Quel témoignage du passé dans l’avenir de la caserne ?

Un contexte historique : le quartier Carnot/Marceau est profondément marqué jusque dans son architecture par son passé militaire et ouvrier. Mais n’oublions pas que le passé militaire est plutôt un passif lourd à porter avec le terme « limoger » désormais utilisé dans le langage courant.

Éléments factuels

La sauvegarde du patrimoine militaire peut contribuer à la mise en perspective du temps, à la fourniture de repères historiques et territoriaux et au renforcement d’une relation affective de la population avec son patrimoine.

Dans une première enquête en décembre 2019 puis une seconde en décembre 2020, les adhérents et sympathisants du Collectif Marceau se prononçaient à respectivement 72 % et 91 % pour la conservation de l’existant. Il est à noter que c’est en cohérence avec l’avis de l’architecte des Bâtiments de France. Il l’a exprimé en décembre 2015 dans son document de permis de démolir (n° PD 87085 15D0014) indiquant ce qu’il était possible ou non de démolir. Nous avons demandé copie de ce document au service de l’urbanisme et l’attendons, mais nous avons pu le consulter.

Une hérésie financière et écologique

Dans un article de Télérama de novembre 2019, les architectes C. Leconte, E. Thorsen et P. Chemetov titraient « Raser pour reconstruire, une hérésie financière et écologique ». Selon eux, détruire est :

  • un échec social (perte d’appropriation et d’attachement à son quartier),
  • un échec culturel (conséquence de la destruction du patrimoine),
  • et un échec écologique (quantité de déchets et gravats à traiter).

Ils considèrent qu’il faut se dresser contre le « tout béton », restructurer l’existant, réparer la ville, donner un visage à l’ordinaire… le valoriser. Et ça coûte moins cher !

Nos suggestions

Comme les architectes cités ci-dessus, nous voulons valoriser l’existant.
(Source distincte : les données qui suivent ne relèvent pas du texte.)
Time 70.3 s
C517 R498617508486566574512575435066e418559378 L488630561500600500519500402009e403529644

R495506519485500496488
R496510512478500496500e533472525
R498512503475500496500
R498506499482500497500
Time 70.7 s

Nous pensons essentiel de préserver le patrimoine d’origine en créant un maximum d’espace à vivre dans un esprit de respect, de solidarité et de convivialité. Nous croyons en l’alliance du moderne et de l’ancien, réussite constatée dans nombre de réhabilitation d’anciennes casernes d’autres villes françaises.

L’ancien manège de cavalerie rue Armand Barbès qui intègre des logements.
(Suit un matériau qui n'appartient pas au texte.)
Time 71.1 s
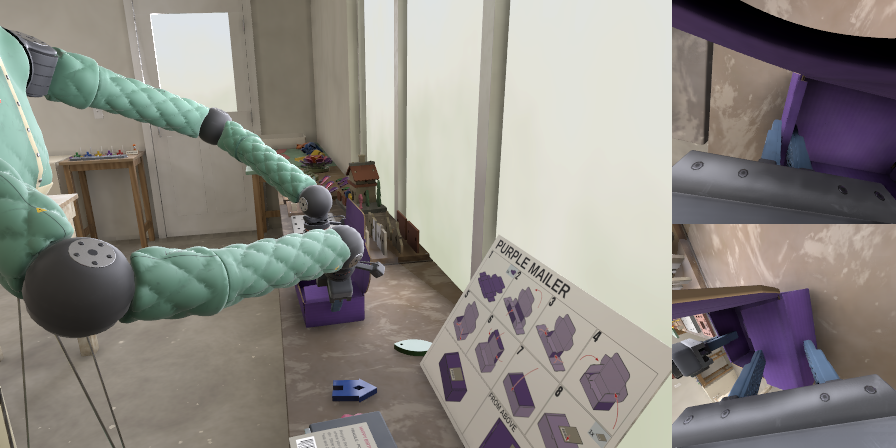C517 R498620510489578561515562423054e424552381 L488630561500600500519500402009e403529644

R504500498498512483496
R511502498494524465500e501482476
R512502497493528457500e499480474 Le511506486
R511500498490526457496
Pour exemple, il est techniquement possible de conserver les anciennes écuries en leur donnant une vocation culturelle : lieu d’exposition (artistes locaux, muséographie de l’histoire militaire et ouvrière du quartier à destination des écoles, habitants et touristes), d’activités musicales, théâtrales et/ou sportives tout en construisant deux ou trois niveaux de logements au-dessus. Un exemple semblable d’emboîtement existe en continuité immédiate de la caserne avec l’ancien manège de cavalerie rue Armand Barbès qui intègre des logements. Nous savons être en phase avec Renaissance du Vieux Limoges (RVL) sur ce sujet.
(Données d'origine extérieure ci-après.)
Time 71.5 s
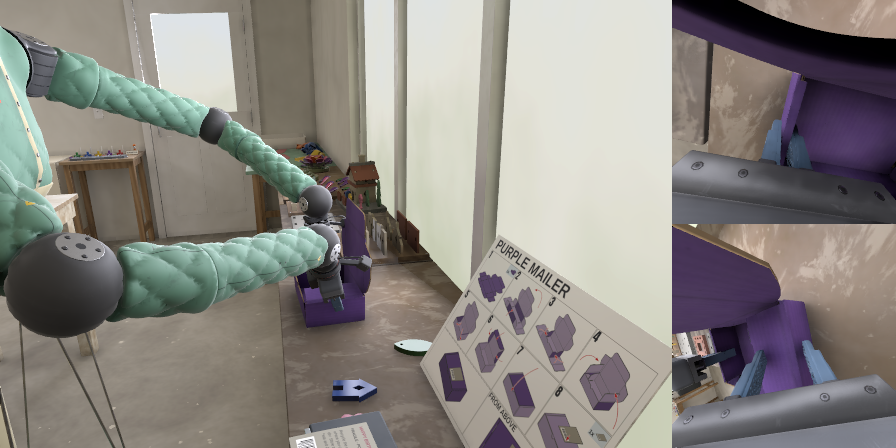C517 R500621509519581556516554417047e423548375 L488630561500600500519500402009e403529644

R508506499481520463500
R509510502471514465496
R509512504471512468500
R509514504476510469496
L'un des pavillons d'entrée avec le B11 en fond.
L’un des pavillons d’entrée avec le B26 en fond

Fort de ce constat et de l’avis de ses membres, le Collectif Marceau propose que soient conservés, en plus des anciens bâtiments de casernement B25 (tiers-lieu à vocation économie sociale et solidaire et développement durable) et B11 (accueil de la police municipale et de divers services municipaux), les anciennes écuries et le pavillon de l’horloge. Qui plus est que ces bâtiments sont plus significatifs de l’architecture militaire que les seuls B25 et B11.

Dans cet objectif, nous souhaitons que le promoteur immobilier choisi pour la construction de logements soit contraint par un cahier des charges garantissant la préservation de ce patrimoine, trace de son histoire et propriété de la ville et de ses habitants. Pour autant, nous ne sommes pas certains que les habitants de Limoges se reconnaissent dans le passé militaire, peut-être simplement par méconnaissance de leur histoire.

L’entrée de la caserne Marceau avec ses deux pavillons

Par ailleurs, qu’en est-il des ouvertures dans le mur d’enceinte et sur la rue Armand Barbès, tout en conservant les deux pavillons d’entrée ? Comment est garantie la perspective avenue de Turenne/Chinchauvaud ? Que devient la place Marceau (recherche d’équilibre entre besoin de stationnements, développement des mobilités douces et végétalisation du site) ?

Enfin, comment trouver l’équilibre entre deux extrêmes, un lieu clos qui favorise la gentrification, et un espace pratique de traversée entre la gare et Carnot ? La solution passerait-elle seulement par une voie douce, pour piétons et vélo, et une voie d’entrées /sorties pour les seuls résidents motorisés ?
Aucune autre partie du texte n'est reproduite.